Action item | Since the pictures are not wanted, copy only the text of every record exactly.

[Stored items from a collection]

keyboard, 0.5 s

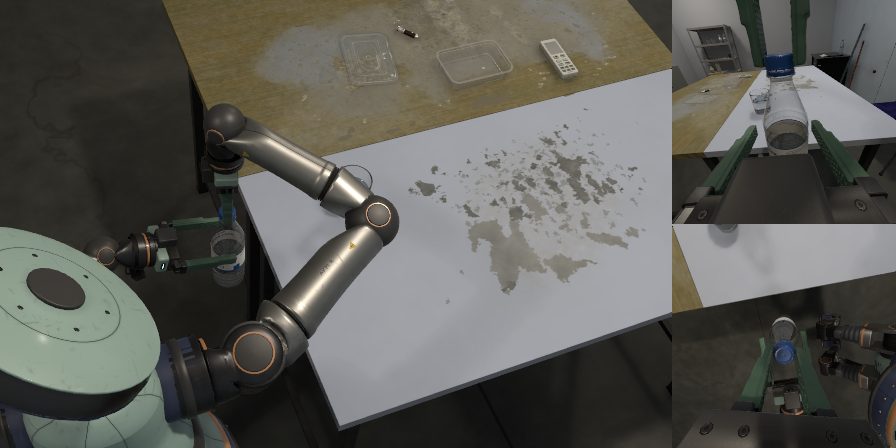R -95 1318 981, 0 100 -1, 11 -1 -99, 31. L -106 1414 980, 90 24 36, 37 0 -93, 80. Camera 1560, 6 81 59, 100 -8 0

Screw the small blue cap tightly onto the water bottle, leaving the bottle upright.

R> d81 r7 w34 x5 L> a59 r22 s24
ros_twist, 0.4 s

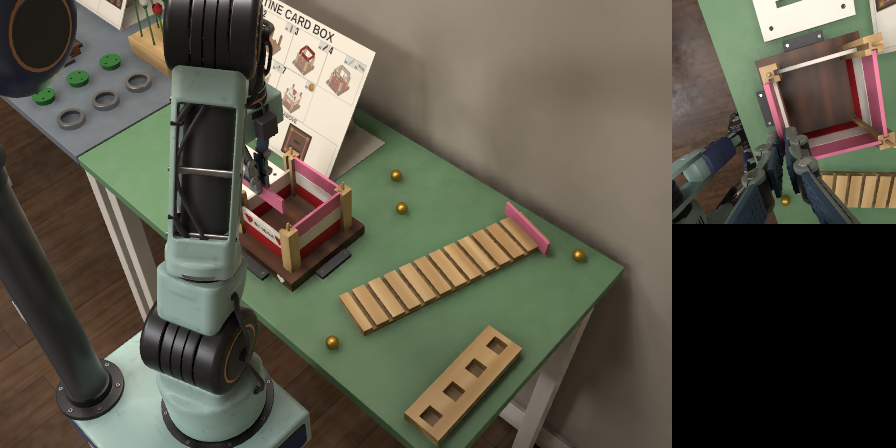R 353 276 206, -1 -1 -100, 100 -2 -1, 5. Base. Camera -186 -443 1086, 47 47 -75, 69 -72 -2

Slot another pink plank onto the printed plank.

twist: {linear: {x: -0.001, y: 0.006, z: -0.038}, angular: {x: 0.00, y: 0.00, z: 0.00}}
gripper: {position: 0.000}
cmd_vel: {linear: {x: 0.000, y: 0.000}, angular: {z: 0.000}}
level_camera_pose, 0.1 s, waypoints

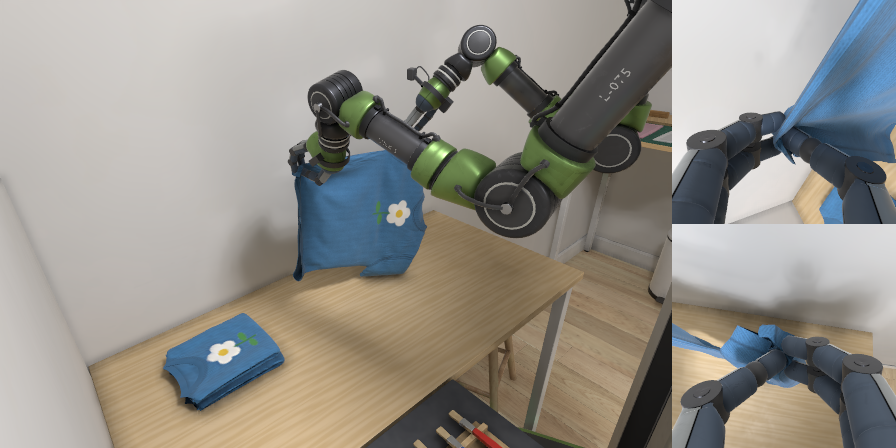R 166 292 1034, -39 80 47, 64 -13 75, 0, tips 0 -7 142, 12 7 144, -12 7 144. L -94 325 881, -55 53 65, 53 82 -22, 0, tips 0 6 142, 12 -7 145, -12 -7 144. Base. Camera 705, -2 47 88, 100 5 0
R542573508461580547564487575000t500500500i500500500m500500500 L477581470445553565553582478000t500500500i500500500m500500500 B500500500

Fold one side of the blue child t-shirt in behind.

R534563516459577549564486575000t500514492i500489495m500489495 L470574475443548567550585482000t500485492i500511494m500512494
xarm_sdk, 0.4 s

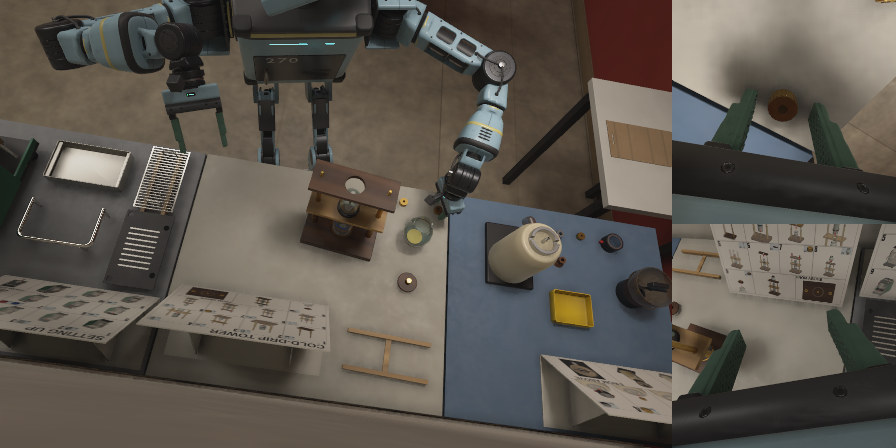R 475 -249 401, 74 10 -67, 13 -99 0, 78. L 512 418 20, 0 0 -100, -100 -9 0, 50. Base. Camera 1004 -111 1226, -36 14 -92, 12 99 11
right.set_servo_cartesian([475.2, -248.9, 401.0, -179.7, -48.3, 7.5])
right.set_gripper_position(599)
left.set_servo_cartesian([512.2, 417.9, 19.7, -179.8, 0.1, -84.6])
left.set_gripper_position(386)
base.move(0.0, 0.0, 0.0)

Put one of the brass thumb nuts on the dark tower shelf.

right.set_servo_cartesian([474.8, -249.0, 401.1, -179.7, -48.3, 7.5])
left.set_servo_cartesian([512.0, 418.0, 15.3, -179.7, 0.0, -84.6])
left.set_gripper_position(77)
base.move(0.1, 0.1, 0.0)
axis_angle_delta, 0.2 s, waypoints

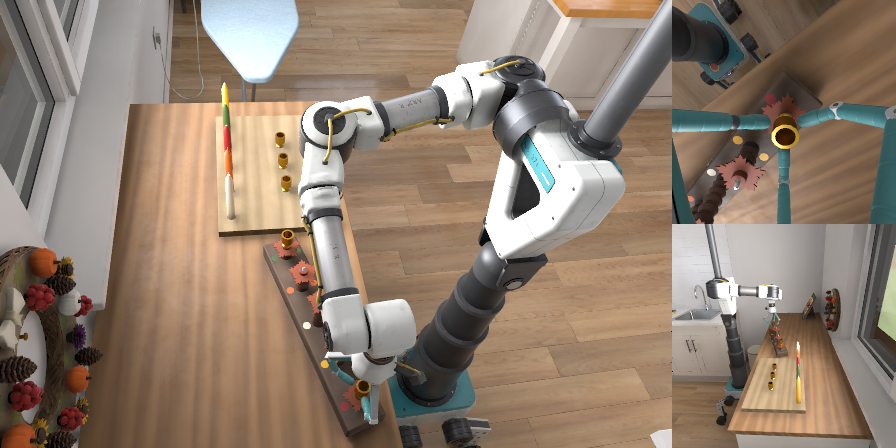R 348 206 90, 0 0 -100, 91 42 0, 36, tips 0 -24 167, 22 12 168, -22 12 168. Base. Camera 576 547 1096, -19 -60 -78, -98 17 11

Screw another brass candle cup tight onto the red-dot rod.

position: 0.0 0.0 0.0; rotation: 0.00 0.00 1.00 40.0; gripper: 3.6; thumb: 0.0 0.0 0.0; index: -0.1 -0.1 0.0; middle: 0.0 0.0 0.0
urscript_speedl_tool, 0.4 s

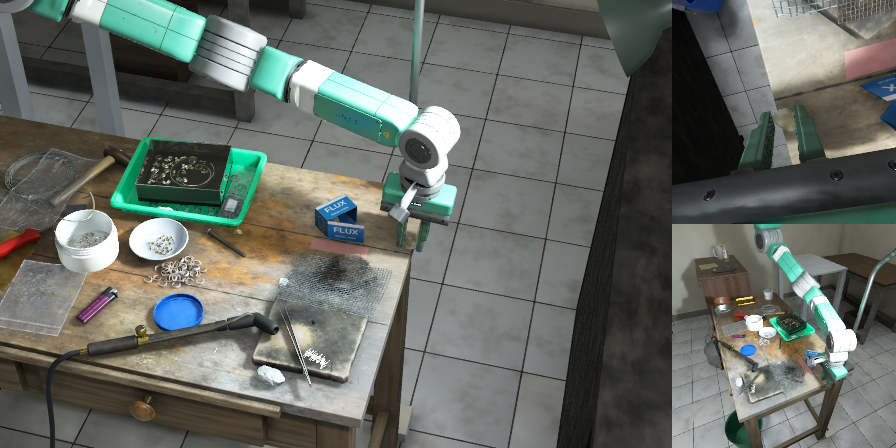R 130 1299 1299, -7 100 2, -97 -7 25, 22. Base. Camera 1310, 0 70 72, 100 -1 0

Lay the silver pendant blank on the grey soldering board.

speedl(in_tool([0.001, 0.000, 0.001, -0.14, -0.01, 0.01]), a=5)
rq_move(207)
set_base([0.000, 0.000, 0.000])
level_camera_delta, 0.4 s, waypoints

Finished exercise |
keyboard, 0.5 s

R -95 1318 981, 0 100 -1, 11 -1 -99, 31. L -106 1414 980, 90 24 36, 37 0 -93, 80. Camera 1560, 6 81 59, 100 -8 0

Screw the small blue cap tightly onto the water bottle, leaving the bottle upright.

R> d81 r7 w34 x5 L> a59 r22 s24
ros_twist, 0.4 s

R 353 276 206, -1 -1 -100, 100 -2 -1, 5. Base. Camera -186 -443 1086, 47 47 -75, 69 -72 -2

Slot another pink plank onto the printed plank.

twist: {linear: {x: -0.001, y: 0.006, z: -0.038}, angular: {x: 0.00, y: 0.00, z: 0.00}}
gripper: {position: 0.000}
cmd_vel: {linear: {x: 0.000, y: 0.000}, angular: {z: 0.000}}
level_camera_pose, 0.1 s, waypoints

R 166 292 1034, -39 80 47, 64 -13 75, 0, tips 0 -7 142, 12 7 144, -12 7 144. L -94 325 881, -55 53 65, 53 82 -22, 0, tips 0 6 142, 12 -7 145, -12 -7 144. Base. Camera 705, -2 47 88, 100 5 0
R542573508461580547564487575000t500500500i500500500m500500500 L477581470445553565553582478000t500500500i500500500m500500500 B500500500

Fold one side of the blue child t-shirt in behind.

R534563516459577549564486575000t500514492i500489495m500489495 L470574475443548567550585482000t500485492i500511494m500512494
xarm_sdk, 0.4 s

R 475 -249 401, 74 10 -67, 13 -99 0, 78. L 512 418 20, 0 0 -100, -100 -9 0, 50. Base. Camera 1004 -111 1226, -36 14 -92, 12 99 11
right.set_servo_cartesian([475.2, -248.9, 401.0, -179.7, -48.3, 7.5])
right.set_gripper_position(599)
left.set_servo_cartesian([512.2, 417.9, 19.7, -179.8, 0.1, -84.6])
left.set_gripper_position(386)
base.move(0.0, 0.0, 0.0)

Put one of the brass thumb nuts on the dark tower shelf.

right.set_servo_cartesian([474.8, -249.0, 401.1, -179.7, -48.3, 7.5])
left.set_servo_cartesian([512.0, 418.0, 15.3, -179.7, 0.0, -84.6])
left.set_gripper_position(77)
base.move(0.1, 0.1, 0.0)
axis_angle_delta, 0.2 s, waypoints

R 348 206 90, 0 0 -100, 91 42 0, 36, tips 0 -24 167, 22 12 168, -22 12 168. Base. Camera 576 547 1096, -19 -60 -78, -98 17 11

Screw another brass candle cup tight onto the red-dot rod.

position: 0.0 0.0 0.0; rotation: 0.00 0.00 1.00 40.0; gripper: 3.6; thumb: 0.0 0.0 0.0; index: -0.1 -0.1 0.0; middle: 0.0 0.0 0.0
urscript_speedl_tool, 0.4 s

R 130 1299 1299, -7 100 2, -97 -7 25, 22. Base. Camera 1310, 0 70 72, 100 -1 0

Lay the silver pendant blank on the grey soldering board.

speedl(in_tool([0.001, 0.000, 0.001, -0.14, -0.01, 0.01]), a=5)
rq_move(207)
set_base([0.000, 0.000, 0.000])
level_camera_delta, 0.4 s, waypoints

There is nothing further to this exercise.